Quote:
Originally Posted by grob115
Hello,
I need to create a regular expression to match a specific substring but ignore another substring. For example, I want to match a sentence containing the word "myMessage" as long as the sentence doesn't have the word "ignored". Here is an example sentence:
1) Dump: myMessage is to be picked
2) Dump: myMessage is to be ignored
In this case, 1) should be matched and 2) should be ignored. Is this possible with regular expression?
|
You could do it ugly way:
Code:
cat test.txt |egrep 'myMessage.*(([^i][^g][^n][^o][^r][^e][^d])|picked)$'
But please notice that this regexp assumes that "picked" is at the end of line and it is not elegant solution. Also notice that "[^i][^g][^n][^o][^r][^e][^d]" can't be used
alone (without "|picked)" part) to filter out "ignored" words, because it will also remove words like "index", etc. - i.e. those that have at least one letter in common with "ignored".

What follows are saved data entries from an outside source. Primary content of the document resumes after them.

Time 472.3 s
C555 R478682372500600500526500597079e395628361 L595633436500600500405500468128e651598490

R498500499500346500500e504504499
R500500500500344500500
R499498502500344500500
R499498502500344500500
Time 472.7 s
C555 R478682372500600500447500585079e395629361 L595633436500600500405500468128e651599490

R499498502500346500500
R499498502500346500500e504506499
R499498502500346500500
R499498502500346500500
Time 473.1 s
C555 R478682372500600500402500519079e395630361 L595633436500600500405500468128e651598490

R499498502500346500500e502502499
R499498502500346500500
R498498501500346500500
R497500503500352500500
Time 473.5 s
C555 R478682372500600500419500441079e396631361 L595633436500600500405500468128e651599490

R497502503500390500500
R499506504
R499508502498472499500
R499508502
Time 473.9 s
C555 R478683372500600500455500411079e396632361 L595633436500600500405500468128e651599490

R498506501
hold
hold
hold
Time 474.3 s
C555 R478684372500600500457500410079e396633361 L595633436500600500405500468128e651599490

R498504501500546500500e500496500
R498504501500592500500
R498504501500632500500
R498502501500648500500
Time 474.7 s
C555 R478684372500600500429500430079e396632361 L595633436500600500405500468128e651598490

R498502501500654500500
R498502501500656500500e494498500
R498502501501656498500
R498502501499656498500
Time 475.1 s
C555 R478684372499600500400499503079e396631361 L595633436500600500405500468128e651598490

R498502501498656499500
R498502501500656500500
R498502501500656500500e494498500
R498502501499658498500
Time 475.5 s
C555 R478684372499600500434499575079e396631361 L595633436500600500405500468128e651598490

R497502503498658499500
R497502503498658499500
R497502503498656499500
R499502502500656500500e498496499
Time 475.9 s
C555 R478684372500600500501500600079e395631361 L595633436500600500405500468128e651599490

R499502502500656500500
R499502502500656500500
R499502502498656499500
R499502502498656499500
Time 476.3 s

The less-uggly way will be:
Code:
cat test.txt |egrep 'myMessage.*(([^ignored]{7})|picked)$'
But it will remove any 7-letter word that contains letters from "ignored", and it doesn't precisely remove "ignored".
It looks like grep doesn't have elegant NOT operation when it comes words. You can exclude letters from certain character set, you can search for word OR another word (
egrep 'myMessage.*(picked|ignored)"will match lines with picked or ignored, but nothing else), but there is no operator for excluding word or pattern.